Wilson WindowWare Tech Support

WinBatch WinBatch+Compiler WebBatch
Home | Tech Database | Tech BBS | White Papers | Purchase


Parse HTML

 Keywords: Parsing extract grab get text HTM strip HTML

Question:

I am trying to parse some HTML files for some specific values. What is the preferred method in winbatch for parsing an HTML File? Should I do it using regular string functions?

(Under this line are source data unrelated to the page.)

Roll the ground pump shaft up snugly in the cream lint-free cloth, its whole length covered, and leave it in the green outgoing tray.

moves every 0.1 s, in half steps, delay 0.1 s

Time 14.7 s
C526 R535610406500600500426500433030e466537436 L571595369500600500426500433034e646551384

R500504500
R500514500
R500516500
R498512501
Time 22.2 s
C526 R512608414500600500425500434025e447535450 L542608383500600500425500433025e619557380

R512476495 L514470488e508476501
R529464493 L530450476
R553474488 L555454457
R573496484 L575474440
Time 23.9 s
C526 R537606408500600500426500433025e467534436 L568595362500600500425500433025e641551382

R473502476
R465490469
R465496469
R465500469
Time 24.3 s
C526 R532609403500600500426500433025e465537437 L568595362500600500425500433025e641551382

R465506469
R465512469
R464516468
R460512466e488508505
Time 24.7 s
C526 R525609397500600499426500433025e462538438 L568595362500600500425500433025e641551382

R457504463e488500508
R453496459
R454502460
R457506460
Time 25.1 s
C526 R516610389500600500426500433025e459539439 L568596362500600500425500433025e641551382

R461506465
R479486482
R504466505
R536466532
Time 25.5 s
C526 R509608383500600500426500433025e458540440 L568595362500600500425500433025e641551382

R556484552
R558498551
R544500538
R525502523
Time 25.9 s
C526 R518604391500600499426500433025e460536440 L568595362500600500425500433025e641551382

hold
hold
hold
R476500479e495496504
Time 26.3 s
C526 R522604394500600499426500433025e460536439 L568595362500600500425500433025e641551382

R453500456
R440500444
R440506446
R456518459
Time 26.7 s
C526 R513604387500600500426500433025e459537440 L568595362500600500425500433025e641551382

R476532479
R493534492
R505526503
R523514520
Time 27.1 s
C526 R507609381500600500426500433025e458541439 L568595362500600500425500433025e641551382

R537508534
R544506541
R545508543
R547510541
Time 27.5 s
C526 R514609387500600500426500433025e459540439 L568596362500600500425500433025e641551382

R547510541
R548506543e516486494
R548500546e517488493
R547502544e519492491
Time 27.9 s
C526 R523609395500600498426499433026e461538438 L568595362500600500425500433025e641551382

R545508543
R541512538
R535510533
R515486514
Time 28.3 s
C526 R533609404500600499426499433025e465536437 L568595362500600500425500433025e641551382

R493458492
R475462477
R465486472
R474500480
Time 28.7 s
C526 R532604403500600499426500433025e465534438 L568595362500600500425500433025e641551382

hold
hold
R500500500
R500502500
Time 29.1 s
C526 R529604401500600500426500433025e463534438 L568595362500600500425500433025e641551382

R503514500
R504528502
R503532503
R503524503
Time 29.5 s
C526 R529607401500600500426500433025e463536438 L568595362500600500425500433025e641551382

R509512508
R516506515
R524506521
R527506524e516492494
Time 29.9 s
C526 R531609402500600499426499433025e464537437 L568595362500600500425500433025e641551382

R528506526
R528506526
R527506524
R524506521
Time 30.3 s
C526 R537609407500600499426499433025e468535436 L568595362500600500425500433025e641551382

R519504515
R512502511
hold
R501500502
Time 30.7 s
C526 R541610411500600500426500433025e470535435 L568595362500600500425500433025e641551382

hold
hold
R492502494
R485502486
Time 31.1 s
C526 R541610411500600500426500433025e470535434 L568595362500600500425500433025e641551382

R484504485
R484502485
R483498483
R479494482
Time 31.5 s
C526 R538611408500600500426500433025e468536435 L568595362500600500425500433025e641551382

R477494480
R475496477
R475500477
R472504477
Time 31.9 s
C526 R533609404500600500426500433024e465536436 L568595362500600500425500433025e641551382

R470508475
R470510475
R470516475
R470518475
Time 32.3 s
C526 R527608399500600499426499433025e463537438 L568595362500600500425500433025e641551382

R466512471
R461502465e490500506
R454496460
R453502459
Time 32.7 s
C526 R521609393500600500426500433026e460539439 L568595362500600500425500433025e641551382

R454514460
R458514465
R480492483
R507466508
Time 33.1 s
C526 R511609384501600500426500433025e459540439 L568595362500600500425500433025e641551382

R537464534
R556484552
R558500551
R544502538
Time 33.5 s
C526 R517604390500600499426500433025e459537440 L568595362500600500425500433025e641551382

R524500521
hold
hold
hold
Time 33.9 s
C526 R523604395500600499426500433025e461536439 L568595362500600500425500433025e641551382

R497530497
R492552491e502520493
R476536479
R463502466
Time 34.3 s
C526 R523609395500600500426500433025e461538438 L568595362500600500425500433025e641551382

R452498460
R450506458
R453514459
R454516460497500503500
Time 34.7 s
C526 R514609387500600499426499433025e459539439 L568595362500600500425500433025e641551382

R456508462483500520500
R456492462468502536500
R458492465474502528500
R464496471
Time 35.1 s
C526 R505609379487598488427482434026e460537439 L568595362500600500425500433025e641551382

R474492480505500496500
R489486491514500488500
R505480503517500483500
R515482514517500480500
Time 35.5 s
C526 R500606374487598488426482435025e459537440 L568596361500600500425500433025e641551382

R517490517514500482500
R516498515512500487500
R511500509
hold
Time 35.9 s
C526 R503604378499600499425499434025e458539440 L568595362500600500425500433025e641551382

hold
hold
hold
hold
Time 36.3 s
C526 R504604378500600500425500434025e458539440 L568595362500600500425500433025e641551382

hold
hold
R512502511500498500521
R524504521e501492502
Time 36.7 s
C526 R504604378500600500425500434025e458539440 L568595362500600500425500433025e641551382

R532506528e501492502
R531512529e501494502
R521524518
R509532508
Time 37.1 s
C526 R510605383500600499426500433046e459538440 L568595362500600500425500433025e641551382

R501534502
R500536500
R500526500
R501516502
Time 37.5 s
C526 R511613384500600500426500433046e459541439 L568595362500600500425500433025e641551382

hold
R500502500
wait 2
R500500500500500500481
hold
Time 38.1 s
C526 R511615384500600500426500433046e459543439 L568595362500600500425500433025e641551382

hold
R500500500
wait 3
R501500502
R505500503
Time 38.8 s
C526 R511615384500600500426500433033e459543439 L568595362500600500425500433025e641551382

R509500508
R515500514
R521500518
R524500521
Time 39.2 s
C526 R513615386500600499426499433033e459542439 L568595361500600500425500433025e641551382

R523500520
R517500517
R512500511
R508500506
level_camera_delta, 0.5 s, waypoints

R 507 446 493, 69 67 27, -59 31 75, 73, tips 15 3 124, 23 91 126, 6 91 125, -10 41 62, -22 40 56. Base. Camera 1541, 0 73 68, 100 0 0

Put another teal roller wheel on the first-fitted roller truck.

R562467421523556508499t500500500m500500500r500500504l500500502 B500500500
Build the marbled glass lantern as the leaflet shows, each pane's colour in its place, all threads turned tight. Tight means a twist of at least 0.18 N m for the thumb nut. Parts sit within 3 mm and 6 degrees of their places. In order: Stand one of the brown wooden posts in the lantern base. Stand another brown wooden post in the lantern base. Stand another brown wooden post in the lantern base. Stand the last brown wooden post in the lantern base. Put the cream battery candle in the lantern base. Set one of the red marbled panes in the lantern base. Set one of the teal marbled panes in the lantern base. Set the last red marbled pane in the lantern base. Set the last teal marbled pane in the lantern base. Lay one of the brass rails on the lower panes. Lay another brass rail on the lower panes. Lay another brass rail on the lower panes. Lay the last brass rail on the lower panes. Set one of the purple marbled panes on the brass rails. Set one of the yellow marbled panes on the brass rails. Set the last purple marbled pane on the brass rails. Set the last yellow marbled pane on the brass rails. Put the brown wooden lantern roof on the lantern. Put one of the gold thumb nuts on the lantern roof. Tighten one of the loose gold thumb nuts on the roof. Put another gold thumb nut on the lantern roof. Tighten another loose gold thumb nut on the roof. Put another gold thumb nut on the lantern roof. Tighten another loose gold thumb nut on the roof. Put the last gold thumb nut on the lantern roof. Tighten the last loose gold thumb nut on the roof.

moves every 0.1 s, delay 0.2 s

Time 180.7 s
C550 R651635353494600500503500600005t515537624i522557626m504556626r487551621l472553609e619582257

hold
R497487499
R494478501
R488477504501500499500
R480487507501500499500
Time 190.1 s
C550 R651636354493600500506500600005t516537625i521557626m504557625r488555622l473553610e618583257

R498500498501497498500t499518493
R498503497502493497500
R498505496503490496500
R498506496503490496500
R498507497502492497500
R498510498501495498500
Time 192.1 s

Any tricks or EXTENDERS? A regular expression extender perhaps?

Answer:

There are quite a few different ways to parse HTML, using WinBatch

Via OLE:

http://techsupt.winbatch.com/webcgi/webbatch.exe?techsupt/tsleft.web+WinBatch/OLE~ADO~CDO~ADSI~LDAP/OLE~and~Outlook+Get~text~from~HTML~pages.txt
Browser = ObjectOpen("InternetExplorer.Application")
browser.visible = @true
browser.navigate ("http://www.winbatch.com") ;to access an internet file

while browser.readystate <> 4
       timedelay(0.5)
endwhile

BrowserDoc = Browser.Document
BrowserBody = BrowserDoc.Body
BrowserPage = BrowserBody.CreateTextRange
BrowserText = BrowserPage.Text

message("Text", BrowserText)
exit


Using WinSock Extender:

See the functions httpRecvText and httpStripHTML
AddExtender("wwwsk34i.dll")
URL="http://www.winbatch.com/"
serv=httpGetServer(URl, "")
path=httpGetpath(URl, "")
a=httpRecvText(serv, path, 30000, 0)
a=httpStripHTML(a)   
message("File Contents are", a)

Using Regular Expressions:

Here are some Regular Expression UDFs at http://techsupt.winbatch.com/webcgi/webbatch.exe?techsupt/tsleft.web+WinBatch/UDF~-~UDS~Library+Regular~Expressions~UDFs.txt


Using BinaryTag Functions:

http://techsupt.winbatch.com/Newsletters/September2002.html

It rambles on about "template" files, but the section on BinaryTags is relavent...